夏宇轩笑着转向他,火焰映红了他的身后,长发翩然的他就像即将化为泡沫的人鱼。
“但我想还是会的,永远都会。那么,你呢?”
——有没有,爱过我?
我一直都在等待那个答案,等你来亲口告诉我……
梦境就这样渐渐散去,莫君黎再次睁开眼睛,发现他正躺在医院重症病人的床上。
他这才意识到,这里已经不是船上,而是,英国的某家医院。
床上的莫君黎稍稍动了动,立即感受到了一股从内部传来的阵痛。
受损的内脏器官似乎还没有从漫长的休眠中苏醒过来,肚子上有很长的手术后的缝线,看上去有点触目惊心。不过好在,除了这些之外手脚都还健全,神志也很清醒。大概,能在那场千人殒命的惨烈海难中生还,已经是不幸中的万幸。
莫君黎扭头,不出所料地看到了伊莉娜。
她化了不浓的淡妆,但眼角红肿的痕迹是妆容遮掩不掉的。也许她又哭过了,也许就在刚才。莫君黎突然发现她在不知不觉中苍老了很多,印象里他第一次见到伊莉娜的时候,将她错当成了邻家搬来的姐姐。那时候她还很年轻,刚刚18岁的花季,笑得甜美迷人。

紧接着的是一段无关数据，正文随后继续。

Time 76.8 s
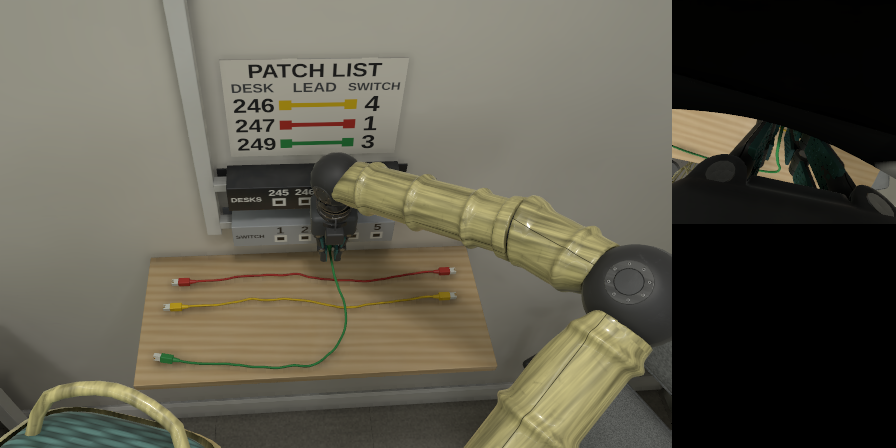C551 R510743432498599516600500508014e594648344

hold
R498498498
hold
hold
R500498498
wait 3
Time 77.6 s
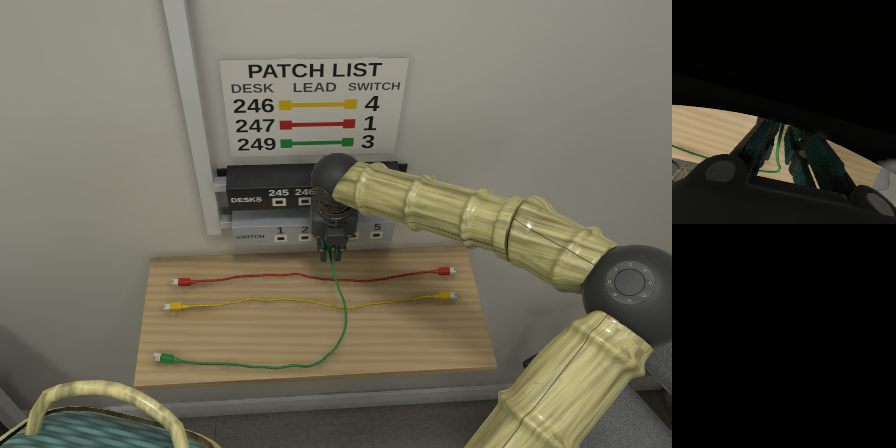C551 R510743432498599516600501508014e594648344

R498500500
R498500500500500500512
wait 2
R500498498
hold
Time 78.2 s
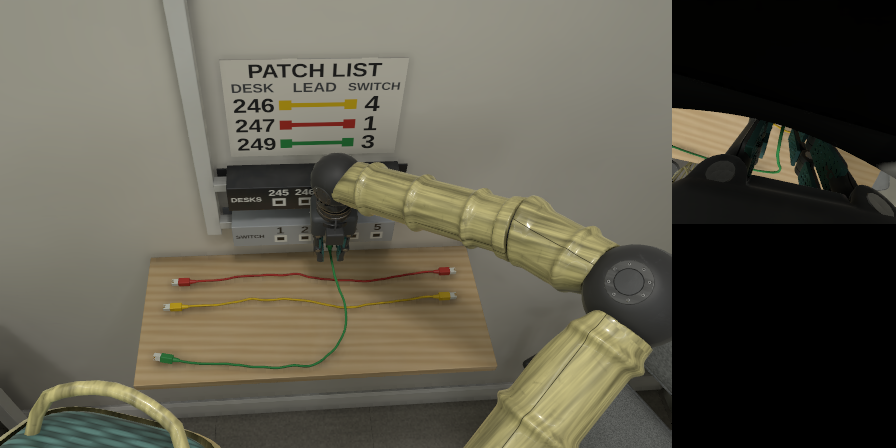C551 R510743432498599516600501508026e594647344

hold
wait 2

“你就是莫君黎吧?Hello,叫我Irina就好。”
她让莫君黎直呼了她的名姓,而在那之后,莫君黎才知晓她就是父亲续娶的女人。
那时候莫君黎一直觉得这件事有点滑稽可笑,生母在他很小的时候就因病去世了,他对那个女人的印象很模糊,甚至已经记不清楚她的模样了。所以莫君黎也并不思念她,或者说,有点冷血。这个家里有没有母亲,对他来说没有什么区别。
所以莫君黎很不明白生性温和懦弱像绵羊一样的老好人父亲,怎么会在他成长到16岁的那一年,想到续弦。而且对象还是一个只比他大2岁的年轻女子。
“阿黎,来,快叫妈。”莫仁豪在局促地笑着,催促莫君黎道。
“……”莫君黎看着父亲,又看着伊莉娜,露出了像是撞破□的鄙夷眼神。
——妈?要不要这么好笑?
莫君黎没有叫伊莉娜,而是把门一摔,扭头跑掉了。
当晚莫君黎没有回自己的家,一个人在街头游荡,天黑了又没有地方可去。漫无目的地四处晃了半天,莫君黎才发现他鬼使神差地站在了夏宇轩的家门口。
“喂,我想搬过来借住。”
他对打开门诧异地望着他深更半夜敲门的夏宇轩这样说。
“怎么回事?跟你爸吵架了?”夏宇轩问他。
“……”莫君黎选择无视他的问题。
和夏宇轩躺在同一张床上,大睁着眼睛望着黑暗中的天花板,完全是离家出走的少年满怀心事,莫君黎想了想又说,“还有,如果有个漂亮的女人来找我,跟她说,我不在这里。”
回忆便在这一刹那停顿,莫君黎突然发现,他似乎,从来都没有叫过她母亲。
伊莉娜,这个名义上是她继母的年轻女子。
当然,那时候莫君黎同样不知道,在伊莉娜的眼里也从未将他看作是自己的儿子。她接近莫仁豪的目的,不过是那个想要成为“王”的男人野心中小小的一步——用美色的诱惑,让莫仁豪迷恋上自己并最终答应娶她,借机来侵吞莫家的财产。
这绝非一般女人能实现的心机与胆识,但伊莉娜完成的很漂亮。
如果说,什么是她这次任务里唯一的败笔,那便是——
她爱上了,她负责勾引的男人的儿子。
一场不伦而禁忌的恋情。
日后莫君黎也时常会想,他对伊莉娜的感情,究竟是爱是恨。
如果是恨,那么他有充足的理由,这样一个害得莫家家破人亡的红颜祸水。
但如果是恨,莫君黎却发现伊莉娜从未做过任何加害于自己的事情。她能对任何人残忍,但对他,她始终是心软的。她违背了命令从莫仁杰的迫害中救了他,把他秘密遣送回香港。
伊莉娜对他说,“你想夺回属于你的一切,就不能像你的父亲那样,做一只羊圈里温顺懦弱的绵羊。你需要去成为一头狮子,威风凛凛,号令百兽的野兽之王。用锋利的牙齿和爪子咬断敌人的喉咙,让他们不敢再觊觎你的所有物。”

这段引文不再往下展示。